I pulled into the barn the day after the National show to find this stallion on the loose. Apparently his owner had been out to visit, and hadn't latched his stall door shut correctly, and Indy had let himself out of his stall. He had run full tilt at the fence to Wayne's pasture, shattered the wooden fence rails as he crashed through them, and attacked Wayne. And unfortunately, the two Belgain mares that Wayne was madly in love with were standing just on the other side of the fence from him. And Wayne, having been a herd stallion pasture breeding mares for so many years (and who seems to think he's ten foot tall and bullet proof), was determined to stand his ground and defend "his" Belgain mares. Wayne took a beating, but Indy didn't come out much better, Wayne gave back just as much as he received, and we had two very beat up and bleeding stallions by the time we were able to separate them.

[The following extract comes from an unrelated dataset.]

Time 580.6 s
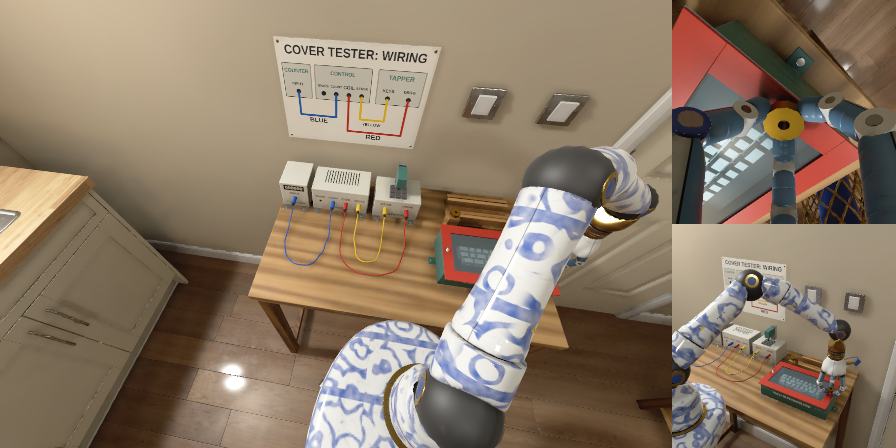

Thank god Wayne's a tough drafty little bugger for his size, or he'd have been dead for sure, but unfortunately, he got kicked hard in the side of the knee during the fight, and tore the collateral ligament on the outside of his left knee. Flexion tests, x-rays, and ultrasound confirmed it. And there was nothing to do but stall rest him, and hope and pray, but at 17 years old, the chances of it healing properly were slim to none. Maybe MSU could do something for him with surgery, but at his age, that was risky too, and I couldn't afford surgery anyway. I was sick, I was furious, I cried my eyes out, I wanted to go after the other stallion owner and make her pay for what her horse had done! The barn owner called the other owner and told her what happened, and she showed up with a trailer that night, loaded up her horse, and took off. We never saw or heard from her again. I was sick! The one thing I had wanted all my life, that I had worked so hard for all through college, had likely just been ripped right out from under me!

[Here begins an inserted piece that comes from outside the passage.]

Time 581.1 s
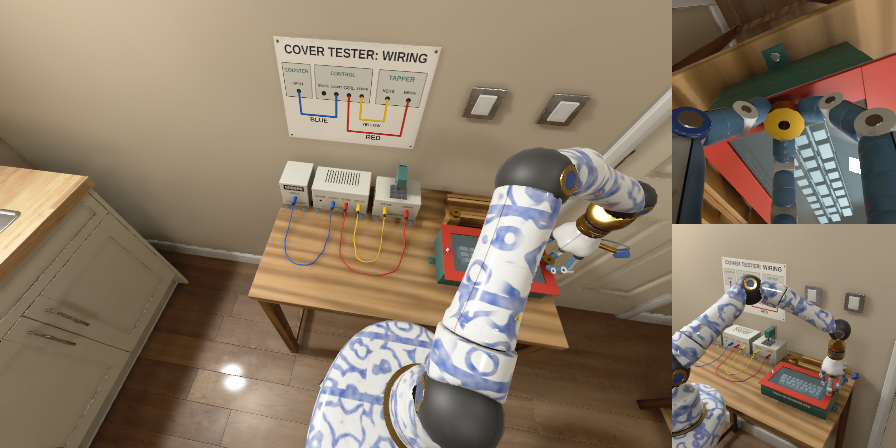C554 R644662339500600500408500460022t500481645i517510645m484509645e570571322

Of course, his knee never healed right, and while he was sound enough to be a pasture pet, his riding days were definitely done. So Wayne's been living the retired pasture potato life for the last 7 years. We did try going to a show in 2004 to do the halter class just for fun, but his limp decided to show up that day in a couple of his trot strides, so needless to say, we didn't place. That was his last show.

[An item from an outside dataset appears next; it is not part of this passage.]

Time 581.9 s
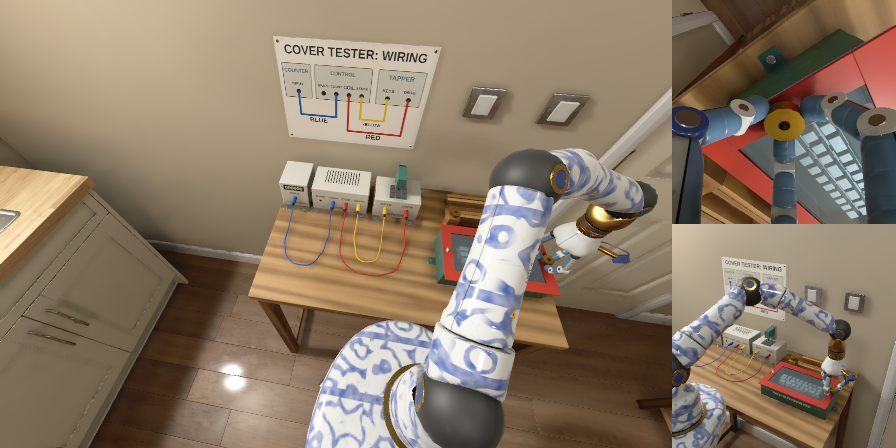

Arthritis has set into that knee over the years, and definitely not helped by a few of the barns I boarded at. While there were promises of having his very own pen and turned out all day, and it was that way for the first few months and Wayne proved he was a good natured, easy to have around stallion, they all reverted to that "stallions need to be kept in a stall at all times" mentality that so many people seem to have when it comes to stallions, and started keeping him locked away in a stall with no turnout, despite my protests and his good behavior. And that was murder on his knee! Standing around all day with little movement, caused arthritis to run wild, and his knee just got bigger and bigger. My mom even started going out on her days off to take him for long walks just to get him out of his stall for a while (he really is like an over grown dog at times), and I'd turn him out in the arenas or anywhere I could at night when I was there, but of course it was never for long enough, and he had to go back in his stall when I left.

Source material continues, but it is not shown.